When filing a motion for summary judgement, the moving party bears the initial burden of production to make a prima facie showing that there are no triable issues of material fact. (Aguilar v. Atlantic Richfield Co. (2001) 25 Cal.4th 826, 850.) A defendant moving for summary judgment must “show” that either one or more elements of the cause(s) of action cannot be established or there is a complete defense to that cause of action. (C.C.P. § 437c.)
The plaintiff’s prima facie burden in a retaliation case is to (1) show he or she engaged in a protected activity, (2) the employer subjected the employee to an adverse employment action, and (3) a causal link exists between the protected activity and the employer’s action. (McRae v.
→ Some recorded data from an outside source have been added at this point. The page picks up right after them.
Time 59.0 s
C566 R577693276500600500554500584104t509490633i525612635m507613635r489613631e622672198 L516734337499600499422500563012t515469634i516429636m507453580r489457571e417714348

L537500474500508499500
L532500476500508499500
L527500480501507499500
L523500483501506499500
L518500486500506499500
Dept. of Corr. & Rehab. (2006) 142 Cal. App. 4th 377, 386). Once the plaintiff has established a prima facie case of retaliation, the defendant must provide a legitimate, nonretaliatory explanation. The burden then shifts back to the plaintiff to show this explanation is merely a pretext for the retaliation. (Morgan v. Regents of University of California (2000) 88 Cal.App.4th 52, 68–9.)
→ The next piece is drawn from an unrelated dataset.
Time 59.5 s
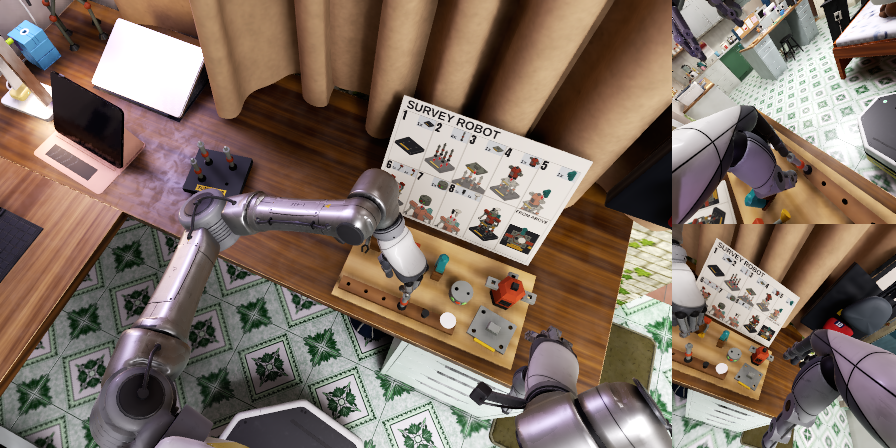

An employer is prohibited from retaliating against a complainant who made “a bona fide oral or written complaint to his employer of unsafe working conditions, or work practices, in his employment or place of employment.” (Labor Code § 6310(b).) In order to be protected against discharge, a complainant need only make a good faith complaint about working conditions that he believes to be unsafe. (Cabesuela v. Browning-Ferris Industries of California, Inc. (1998) 68 Cal.App.4th 101, 109; Hentzel v. Singer Co. (1982) 138 Cal.App.3d 290, 299.)
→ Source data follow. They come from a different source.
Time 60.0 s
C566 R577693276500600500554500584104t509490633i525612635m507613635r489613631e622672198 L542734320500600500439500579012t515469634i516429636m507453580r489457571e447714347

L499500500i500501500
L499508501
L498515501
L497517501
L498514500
It is true that a plaintiff must oppose his employer’s safety practices, rather than simply discuss them in order to state a claim under Labor Code § 6310. (Luchetti v. Hershey Co. (9th Cir. 2011) 412 Fed.Appx. 978). In a two paragraph unpublished opinion, the Ninth Circuit found that “[t]he evidence shows only that Luchetti discussed how to best address safety practices at the plant with his supervisors and co-worker” and dismissed Luchetti’s claim as a result. (Ibid.)
In Mueller v. Automobile Club of So. (1998) 61 Cal.App.4th 431, the plaintiff suffered from an anxiety disorder, made irrational complaints that her workplace was unsafe, and alleged that she was terminated after making such complaints. (Mueller, supra, 61 Cal.App.4th at 451-452.) The plaintiff never alleged she was terminated because she made such complaints. (Ibid.)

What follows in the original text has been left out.